Tuesday, May 2, 2017

Via Lions Roar: One Simple Practice That Changes Everything

Statue of the bodhisattva Shadakshari Lokeshvara.

The bodhisattva Avalokiteshvara embodies universal compassion and the intention to save all sentient beings from suffering. Photo courtesy of the Norton Simon Art Foundation, from the estate of Jennifer Jones Simon.



I’ll never forget my astonishment when I heard the Tibetan teacher Nyshul Khen Rinpoche say, “Everything hangs on intention.” I thought, “Of course! Nothing happens without intention. It’s so crucial!”

Wise intention is one of the steps of the Buddha’s eightfold path, and it might be the most important one.

Wise intention is what keeps our lives heading in the right direction.
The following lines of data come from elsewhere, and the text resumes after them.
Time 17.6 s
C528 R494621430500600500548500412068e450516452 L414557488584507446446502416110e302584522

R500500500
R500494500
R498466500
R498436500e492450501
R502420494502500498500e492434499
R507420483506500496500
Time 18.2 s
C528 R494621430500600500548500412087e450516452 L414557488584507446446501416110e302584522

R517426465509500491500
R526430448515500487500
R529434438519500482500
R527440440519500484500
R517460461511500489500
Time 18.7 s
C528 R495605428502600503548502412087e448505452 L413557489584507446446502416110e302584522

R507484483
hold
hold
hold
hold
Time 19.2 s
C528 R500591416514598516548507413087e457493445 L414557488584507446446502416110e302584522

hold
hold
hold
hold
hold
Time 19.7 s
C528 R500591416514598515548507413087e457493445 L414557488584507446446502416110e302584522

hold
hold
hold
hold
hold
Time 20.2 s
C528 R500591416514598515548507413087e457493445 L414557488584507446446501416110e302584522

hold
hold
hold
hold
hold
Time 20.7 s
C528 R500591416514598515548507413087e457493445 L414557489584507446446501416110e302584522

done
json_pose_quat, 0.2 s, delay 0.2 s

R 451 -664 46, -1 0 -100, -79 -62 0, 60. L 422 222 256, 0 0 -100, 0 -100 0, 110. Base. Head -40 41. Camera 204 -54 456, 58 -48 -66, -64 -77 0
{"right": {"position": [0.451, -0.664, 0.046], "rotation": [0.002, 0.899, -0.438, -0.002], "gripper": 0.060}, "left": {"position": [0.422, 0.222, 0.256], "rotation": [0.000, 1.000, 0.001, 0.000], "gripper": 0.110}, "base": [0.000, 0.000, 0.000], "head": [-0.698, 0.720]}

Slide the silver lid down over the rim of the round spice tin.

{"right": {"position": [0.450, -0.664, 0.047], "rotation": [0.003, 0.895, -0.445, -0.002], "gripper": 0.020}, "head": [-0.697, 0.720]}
If I want to drive north to Seattle from my home in the Bay Area, I need to keep checking that the sun is setting on my left to be sure I’m heading in the right direction. The practice of wise intention is like checking the sun: it’s a way to make sure our actions and our lives are going in the direction we want.

Wise intention is the cornerstone of wise effort, of actions that are wholesome and positive. The instructions for wise effort call for us to continually evaluate our actions and choose those that lead to less suffering and eschew those that lead to more suffering. This is easily determined by checking if the action is being fueled by wholesome or unwholesome intentions. So clarity about our intentions needs to be present to inform wise effort.

Here’s an example of the importance of wise intention.

The date was September 12, 2001, the day after the destruction of the World Trade Center in New York City. It was a Wednesday, the day of my regularly scheduled class at Spirit Rock Insight Meditation Center.

Many more people than usual filled the room. People told stories of connections they had to people who had been in the buildings, or to family and friends who lived in New York. Others spoke about where they were when they heard the news and how they’d felt at that moment. The atmosphere was calm and sober, and I remember thinking that having permission to talk about upset in a community of shared values is a grace.

At the end of the class, I suggested that we recite these Buddhist precepts, which express our intentions as practitioners:

I undertake the precept to abstain from harming living beings.
I undertake the precept to abstain from taking that which is not freely given.
I undertake the precept to speak without being abusive or exploitive.
I undertake the precept to abstain from sexuality that is exploitive or abusive.
I undertake the precept to refrain from intoxicating my mind into heedless behavior.
  
The experience of affirming together our dedication to wise and kind behavior was like a soothing balm to our frightened minds. I felt consoled, and I believe that others did as well. It seemed to restore some faith and confidence in the future to be surrounded by people who trust the Buddha’s teaching that “Hatred is never ended by hatred. By non-hatred is hatred ended. This is the eternal law.”

I think of this experience as supporting the profound centrality of wise intention. Here is one more example.

My friends Dwayne and Sara expressed their wedding vows this way, in their own version of the Buddhist precepts. They said to each other:

Because I love you, I promise never to harm you.
Because I love you, I promise to never take anything you don’t want to give me.
Because I love you, I’ll speak only truthfully and kindly to you.
Because I love you, I’ll treat your body with love.
Because I love you, I will keep my mind free from confusion so that I act only out of wisdom.

Dwayne and Sara are now into the second decade of their marriage, and they continue to say these vows to each other every morning. 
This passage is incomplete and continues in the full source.